Biological Control of Sclerotinia Rot Caused by Sclerotinia sclerotiorum in Lettuce Using Bacillus amyloliquefaciens HY

  • 손미라 (서울시립대학교 환경원예학과) ;
  • 김진원 (서울시립대학교 환경원예학과)
  • Mi-Ra Son (Department of Environmental Horticulture, University of Seoul) ;
  • Jin-Won Kim (Department of Environmental Horticulture, University of Seoul)
  • 투고 : 2024.04.26
  • 심사 : 2024.07.04
  • 발행 : 2024.09.30

초록

상추 균핵병균인 Sclerotinia sclerotiorum에 대한 Bacillus amyloliquefaciens HY의 길항력을 검정하기 위해 기내 실험과 온실 실험 및 생육상(growth chamber) 실험을 실시하였다. B. amyloliquefaciens HY의 상추 균핵병균에 대한 기내 대치배양 실험을 실시한 결과, 균사 생장 억제율은 70.7%를 나타냈고, 광학현미경으로 관찰한 결과 무처리구의 균사와 비교했을 때, inhibition zone 부분의 균사의 끝부분이 부풀어 오르고 검은색을 띠며 불규칙하고 기형적인 형태를 띠는 것을 확인하였다. B. amyloliquefaciens HY가 생성하는 휘발성 물질에 의한 길항력을 검정하기 위해 I-plate를 이용하여 실험한 결과, 57.7%의 균사 생장 억제율과 46.7%의 균핵 발아 억제율을 나타냈다. B. amyloliquefaciens HY는 sideropore 생산능, 인산 분해능, protease 생산능이 확인되었지만 chitinase의 생산능은 확인되지 않았다. 생육상 내에서 포트 실험을 진행한 결과, 병원균만 처리한 대조구에서는 0%의 상추 생존율을 보였고, 상추 균핵병균과 B. amyloliquefaciens HY의 배양액을 10배로 희석하여 동시에 처리한 처리구에서 80%의 상추 생존율을 나타냈다. 또한 상추균핵병균을 먼저 접종하고 1주 후에 B. amyloliquefaciens HY의 배양액을 50배로 처리한 처리구에서 80%의 상추생존율을 나타냈다.

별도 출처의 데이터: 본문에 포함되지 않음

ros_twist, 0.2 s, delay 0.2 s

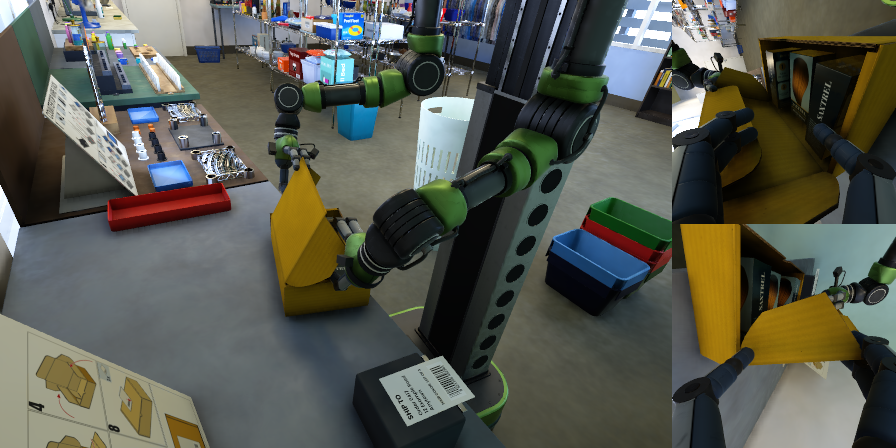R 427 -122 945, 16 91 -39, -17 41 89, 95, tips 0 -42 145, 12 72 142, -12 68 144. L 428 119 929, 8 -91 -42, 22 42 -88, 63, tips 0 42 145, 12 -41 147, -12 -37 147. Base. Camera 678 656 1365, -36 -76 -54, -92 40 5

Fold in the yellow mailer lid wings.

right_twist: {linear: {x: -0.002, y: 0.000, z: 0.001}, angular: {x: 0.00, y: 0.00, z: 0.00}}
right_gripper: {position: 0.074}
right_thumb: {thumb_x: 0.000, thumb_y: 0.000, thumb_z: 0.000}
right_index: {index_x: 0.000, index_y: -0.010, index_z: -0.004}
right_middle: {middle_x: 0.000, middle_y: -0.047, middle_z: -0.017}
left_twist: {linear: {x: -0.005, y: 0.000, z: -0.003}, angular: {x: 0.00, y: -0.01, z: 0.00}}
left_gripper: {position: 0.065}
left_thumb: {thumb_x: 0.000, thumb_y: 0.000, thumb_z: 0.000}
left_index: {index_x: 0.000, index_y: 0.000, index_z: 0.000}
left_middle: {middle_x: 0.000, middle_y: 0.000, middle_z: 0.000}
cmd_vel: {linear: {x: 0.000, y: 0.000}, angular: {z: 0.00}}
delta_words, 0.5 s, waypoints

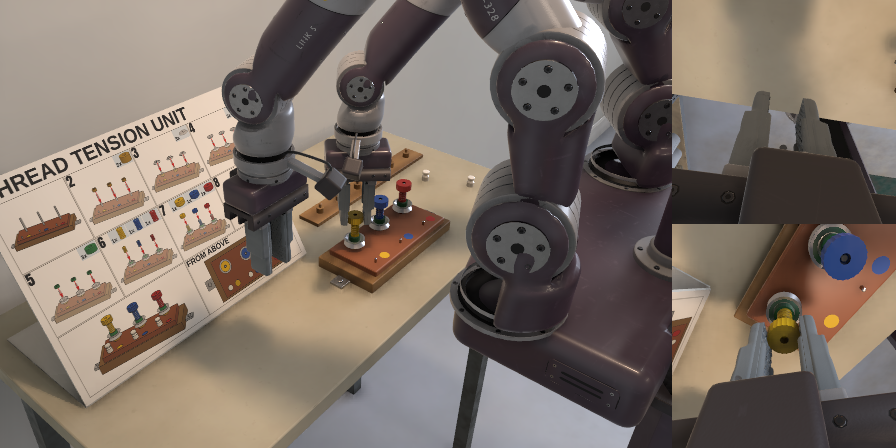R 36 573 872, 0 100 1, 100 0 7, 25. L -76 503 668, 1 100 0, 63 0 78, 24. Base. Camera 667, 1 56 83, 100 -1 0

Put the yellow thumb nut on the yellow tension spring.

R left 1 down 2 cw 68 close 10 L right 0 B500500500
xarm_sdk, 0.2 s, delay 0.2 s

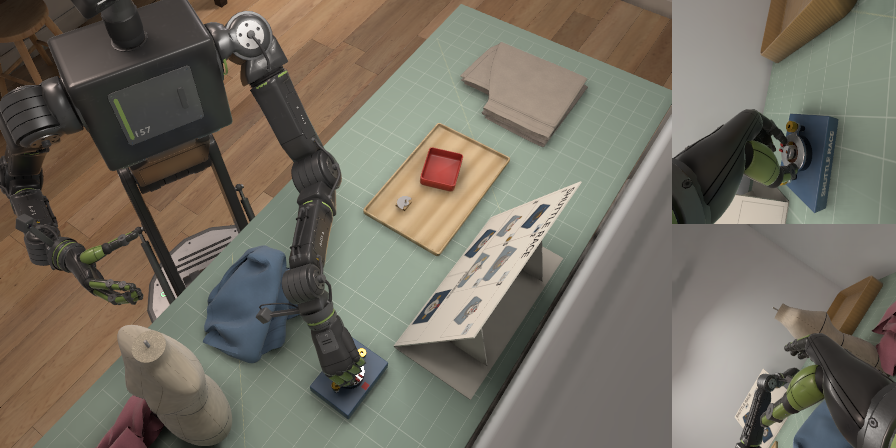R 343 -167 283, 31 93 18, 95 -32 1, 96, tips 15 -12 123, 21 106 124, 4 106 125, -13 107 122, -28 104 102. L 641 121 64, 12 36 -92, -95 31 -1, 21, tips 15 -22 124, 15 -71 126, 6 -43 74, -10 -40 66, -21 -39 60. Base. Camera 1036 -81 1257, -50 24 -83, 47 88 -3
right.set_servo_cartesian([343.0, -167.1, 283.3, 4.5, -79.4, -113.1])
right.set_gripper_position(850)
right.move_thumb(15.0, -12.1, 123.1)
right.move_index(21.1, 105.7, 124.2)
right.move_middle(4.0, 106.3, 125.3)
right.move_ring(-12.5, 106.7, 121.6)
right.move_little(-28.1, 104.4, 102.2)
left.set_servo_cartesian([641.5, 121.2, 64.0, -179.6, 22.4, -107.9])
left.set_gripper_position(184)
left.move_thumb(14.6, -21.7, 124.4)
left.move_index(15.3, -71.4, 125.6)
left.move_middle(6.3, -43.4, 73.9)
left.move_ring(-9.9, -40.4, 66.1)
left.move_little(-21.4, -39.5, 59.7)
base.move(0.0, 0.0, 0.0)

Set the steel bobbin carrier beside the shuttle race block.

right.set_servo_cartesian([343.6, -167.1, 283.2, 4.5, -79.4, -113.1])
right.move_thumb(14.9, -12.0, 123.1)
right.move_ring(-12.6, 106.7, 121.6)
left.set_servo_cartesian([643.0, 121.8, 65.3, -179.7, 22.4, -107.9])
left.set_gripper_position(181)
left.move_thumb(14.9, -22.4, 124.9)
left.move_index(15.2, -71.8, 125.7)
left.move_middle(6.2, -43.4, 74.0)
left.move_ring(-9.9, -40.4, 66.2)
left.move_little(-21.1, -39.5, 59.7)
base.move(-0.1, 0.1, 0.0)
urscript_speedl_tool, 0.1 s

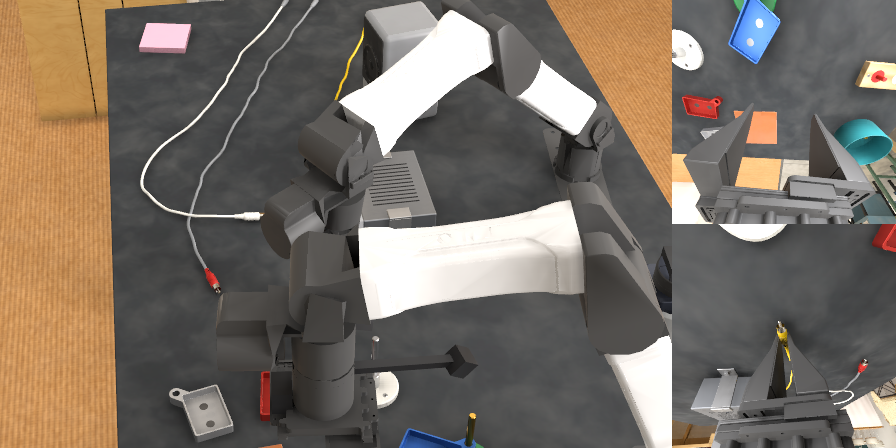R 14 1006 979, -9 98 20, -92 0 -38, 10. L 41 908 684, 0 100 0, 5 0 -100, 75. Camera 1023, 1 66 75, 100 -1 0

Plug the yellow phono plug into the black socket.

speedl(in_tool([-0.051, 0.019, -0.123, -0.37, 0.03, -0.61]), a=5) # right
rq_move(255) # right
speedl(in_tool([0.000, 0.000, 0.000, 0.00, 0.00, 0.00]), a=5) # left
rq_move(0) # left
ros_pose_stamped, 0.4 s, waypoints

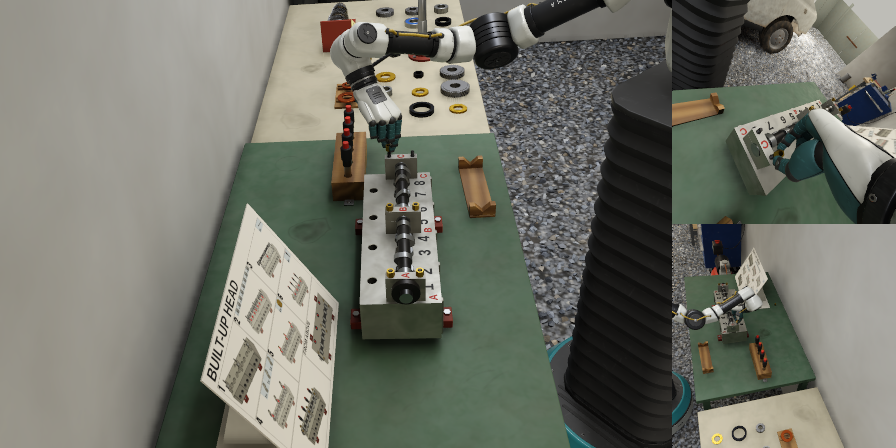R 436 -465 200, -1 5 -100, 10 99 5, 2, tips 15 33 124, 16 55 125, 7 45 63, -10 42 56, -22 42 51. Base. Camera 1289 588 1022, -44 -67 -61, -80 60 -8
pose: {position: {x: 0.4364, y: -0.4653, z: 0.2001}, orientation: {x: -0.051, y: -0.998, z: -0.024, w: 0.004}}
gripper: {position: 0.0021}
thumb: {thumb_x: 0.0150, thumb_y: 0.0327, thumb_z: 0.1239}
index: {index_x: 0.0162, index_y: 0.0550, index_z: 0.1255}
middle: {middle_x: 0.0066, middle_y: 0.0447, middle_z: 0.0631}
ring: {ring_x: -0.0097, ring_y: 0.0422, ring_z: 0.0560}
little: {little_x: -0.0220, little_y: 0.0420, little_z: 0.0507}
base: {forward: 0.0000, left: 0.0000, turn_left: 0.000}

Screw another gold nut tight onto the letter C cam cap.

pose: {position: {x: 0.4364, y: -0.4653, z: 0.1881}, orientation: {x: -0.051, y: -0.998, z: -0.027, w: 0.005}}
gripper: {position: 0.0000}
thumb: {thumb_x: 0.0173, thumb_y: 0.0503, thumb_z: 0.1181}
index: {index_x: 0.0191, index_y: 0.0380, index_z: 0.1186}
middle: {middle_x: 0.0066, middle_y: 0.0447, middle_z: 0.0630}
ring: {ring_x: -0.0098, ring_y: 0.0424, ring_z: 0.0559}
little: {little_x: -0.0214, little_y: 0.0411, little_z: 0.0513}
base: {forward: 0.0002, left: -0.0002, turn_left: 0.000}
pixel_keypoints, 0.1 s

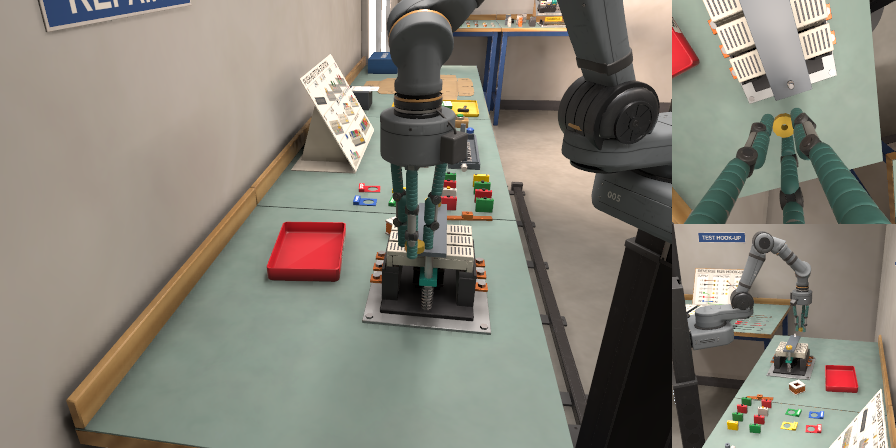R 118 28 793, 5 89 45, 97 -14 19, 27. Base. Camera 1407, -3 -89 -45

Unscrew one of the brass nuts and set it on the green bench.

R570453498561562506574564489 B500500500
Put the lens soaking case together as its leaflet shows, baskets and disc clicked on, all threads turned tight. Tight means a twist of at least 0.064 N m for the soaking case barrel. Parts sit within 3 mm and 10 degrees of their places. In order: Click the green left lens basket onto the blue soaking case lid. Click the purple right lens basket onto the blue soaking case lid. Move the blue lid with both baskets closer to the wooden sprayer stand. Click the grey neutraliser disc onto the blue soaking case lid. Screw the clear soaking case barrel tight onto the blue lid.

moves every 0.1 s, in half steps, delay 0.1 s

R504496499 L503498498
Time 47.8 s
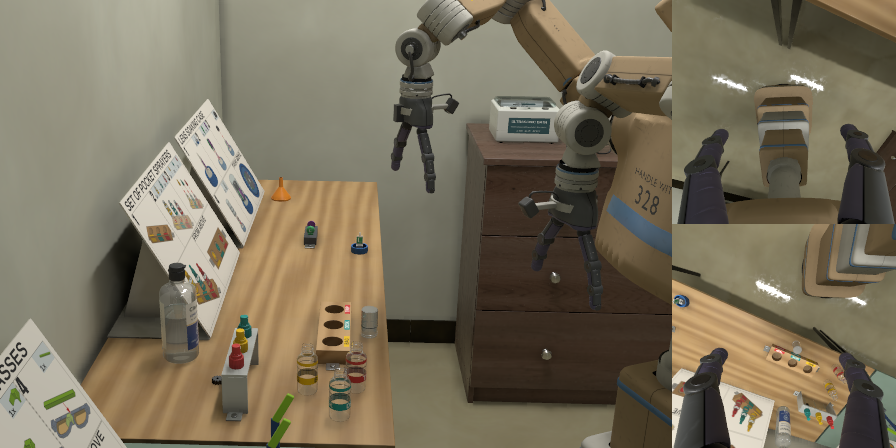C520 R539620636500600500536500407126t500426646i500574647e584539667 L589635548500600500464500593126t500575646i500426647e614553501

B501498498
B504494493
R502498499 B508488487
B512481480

To test the antagonistic ability of Bacillus amyloliquefaciens HY against lettuce sclerotinia rot caused by Sclerotinia sclerotiorum, an in vitro test, greenhouse test and growth chamber test were conducted. As a result of in vitro dual culture test for sclerotia of B. amyloliquefaciens HY, the mycelial growth inhibition rate was 70.7%. Mycelial tip was swollen, black, and had an irregular and deformed shape. In I-plate test, the antagonistic volatile compounds produced by B. amyloliquefaciens HY, the mycelial growth inhibition rate was 57.7% and the sclerotia germination inhibition rate was 46.7%. In addition, B. amyloliquefaciens HY had sideropore production capacity, phosphate solubillibty, and protease production capability, but B. amyloliquefaciens HY did not produce chitinase. In growth chamber test, the lettuce survival rate was 0% in the control group treated with only the pathogen, and 80% in the treatment group treated with of S. sclerotiorum and B. amyloliquefaciens HY by diluting 10 times of the lettuce survival rate. In addition, the lettuce survival rate of 80% was shown in the treatment group treated with the culture medium of B. amyloliquefaciens HY 50 times 1 week later after inoculation with S. sclerotiorum.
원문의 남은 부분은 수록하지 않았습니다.